Si se diseña de forma ética y transparente, empujones Este tipo de cosas podría aumentar significativamente la participación en el ZIS.
El desarrollo de la economía digital está generando nuevos activos y espacios (desde NFT hasta el metaverso) cuyo valor es real y continúa creciendo. Ignorar este espacio significa dejar atrás el potencial de ZIS.
Las NFT, por ejemplo, pueden ser un instrumento creativo de recaudación de fondos con un mecanismo de regalías continuo para programas sociales. Por supuesto, esta innovación debe ir acompañada de seguridad jurídica y claridad de la jurisprudencia.
La historia islámica muestra que los instrumentos económicos siempre evolucionan con los tiempos, siempre que los valores de justicia y beneficio sigan siendo la base principal.
Al final, el desafío de ZIS Indonesia no es la falta de tecnología, sino más bien el coraje institucional para cambiar.
La innovación requiere salir de su zona de confort, cambiar su forma de pensar y abrirse a la colaboración intersectorial: gobierno, sector privado, academia y comunidad digital.
Si ZIS quiere ser verdaderamente un instrumento para el alivio de la pobreza y la justicia social, debe existir como un sistema confiable, relevante y adaptable. No sólo digital, sino también con visión de futuro.
Indonesia tiene todos los requisitos para convertirse en un modelo de filantropía islámica moderna en el mundo.
La pregunta ahora es simple: ¿estamos listos para saltar o elegir caminar en el lugar mientras lo llamamos progreso?

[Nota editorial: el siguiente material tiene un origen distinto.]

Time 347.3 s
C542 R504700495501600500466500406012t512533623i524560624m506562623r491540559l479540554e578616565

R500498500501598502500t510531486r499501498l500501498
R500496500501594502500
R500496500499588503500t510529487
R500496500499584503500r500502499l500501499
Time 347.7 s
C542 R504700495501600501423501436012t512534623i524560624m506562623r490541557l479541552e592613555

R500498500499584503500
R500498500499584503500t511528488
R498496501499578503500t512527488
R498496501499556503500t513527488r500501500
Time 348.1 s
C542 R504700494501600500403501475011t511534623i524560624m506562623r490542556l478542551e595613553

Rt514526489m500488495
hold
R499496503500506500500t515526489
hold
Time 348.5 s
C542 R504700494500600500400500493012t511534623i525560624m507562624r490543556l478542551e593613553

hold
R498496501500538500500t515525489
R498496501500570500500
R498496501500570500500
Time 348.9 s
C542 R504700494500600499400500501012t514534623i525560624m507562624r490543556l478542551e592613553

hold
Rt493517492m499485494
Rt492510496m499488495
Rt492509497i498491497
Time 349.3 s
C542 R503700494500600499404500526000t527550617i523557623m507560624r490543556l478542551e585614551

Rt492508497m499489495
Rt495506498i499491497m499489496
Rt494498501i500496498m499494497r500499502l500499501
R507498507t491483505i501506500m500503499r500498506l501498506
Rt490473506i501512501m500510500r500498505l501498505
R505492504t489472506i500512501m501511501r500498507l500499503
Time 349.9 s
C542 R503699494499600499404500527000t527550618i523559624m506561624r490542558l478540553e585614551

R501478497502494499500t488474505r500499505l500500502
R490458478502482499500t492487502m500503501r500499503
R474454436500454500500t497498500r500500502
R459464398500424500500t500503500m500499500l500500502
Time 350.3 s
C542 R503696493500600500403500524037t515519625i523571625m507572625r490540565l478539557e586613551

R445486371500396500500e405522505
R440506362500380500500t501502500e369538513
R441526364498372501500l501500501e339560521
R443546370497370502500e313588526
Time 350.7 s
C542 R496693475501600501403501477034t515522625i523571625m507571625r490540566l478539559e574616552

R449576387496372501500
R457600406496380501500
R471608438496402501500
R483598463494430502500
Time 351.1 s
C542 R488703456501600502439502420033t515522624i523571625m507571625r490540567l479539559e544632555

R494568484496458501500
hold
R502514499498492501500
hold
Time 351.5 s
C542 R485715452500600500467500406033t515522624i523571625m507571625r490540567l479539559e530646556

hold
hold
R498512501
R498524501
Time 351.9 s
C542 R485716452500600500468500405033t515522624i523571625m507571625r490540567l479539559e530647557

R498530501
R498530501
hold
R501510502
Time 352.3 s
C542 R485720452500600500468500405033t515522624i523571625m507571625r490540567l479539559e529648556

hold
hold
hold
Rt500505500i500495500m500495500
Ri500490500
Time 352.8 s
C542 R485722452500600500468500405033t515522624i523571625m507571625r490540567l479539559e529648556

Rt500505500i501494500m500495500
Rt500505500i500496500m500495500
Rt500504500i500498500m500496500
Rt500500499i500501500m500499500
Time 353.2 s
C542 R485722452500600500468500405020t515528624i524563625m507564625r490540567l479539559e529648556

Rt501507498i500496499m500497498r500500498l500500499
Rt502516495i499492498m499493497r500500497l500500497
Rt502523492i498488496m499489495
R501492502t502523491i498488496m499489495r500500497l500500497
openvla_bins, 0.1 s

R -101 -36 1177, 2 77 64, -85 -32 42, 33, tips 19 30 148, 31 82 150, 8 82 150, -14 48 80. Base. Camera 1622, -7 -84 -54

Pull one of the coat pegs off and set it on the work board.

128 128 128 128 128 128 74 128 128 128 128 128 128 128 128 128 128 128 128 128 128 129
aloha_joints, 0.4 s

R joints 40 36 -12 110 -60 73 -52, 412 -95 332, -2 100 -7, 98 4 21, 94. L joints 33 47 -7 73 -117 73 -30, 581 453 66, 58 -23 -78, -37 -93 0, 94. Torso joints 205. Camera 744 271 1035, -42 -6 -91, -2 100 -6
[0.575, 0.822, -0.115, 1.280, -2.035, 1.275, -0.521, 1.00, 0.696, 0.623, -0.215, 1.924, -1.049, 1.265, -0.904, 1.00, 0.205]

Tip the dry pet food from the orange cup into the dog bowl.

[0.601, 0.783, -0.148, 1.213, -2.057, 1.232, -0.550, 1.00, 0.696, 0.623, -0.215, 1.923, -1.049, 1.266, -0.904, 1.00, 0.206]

*) Ickhsanto Wahyudi actualmente está estudiando doctorado (S-3) en UIN Syarif Hidayatullah Jakarta. A Toha Al Mansur está estudiando Maestría (S-2) en la Universidad Paramadina. Ambos son la Junta Ejecutiva de Estudiantes Islámicos de Indonesia (PB PII) y el Instituto Amil Zakat, Infaq y Shodaqoh de la Independencia de la Ummah (LAZISKU).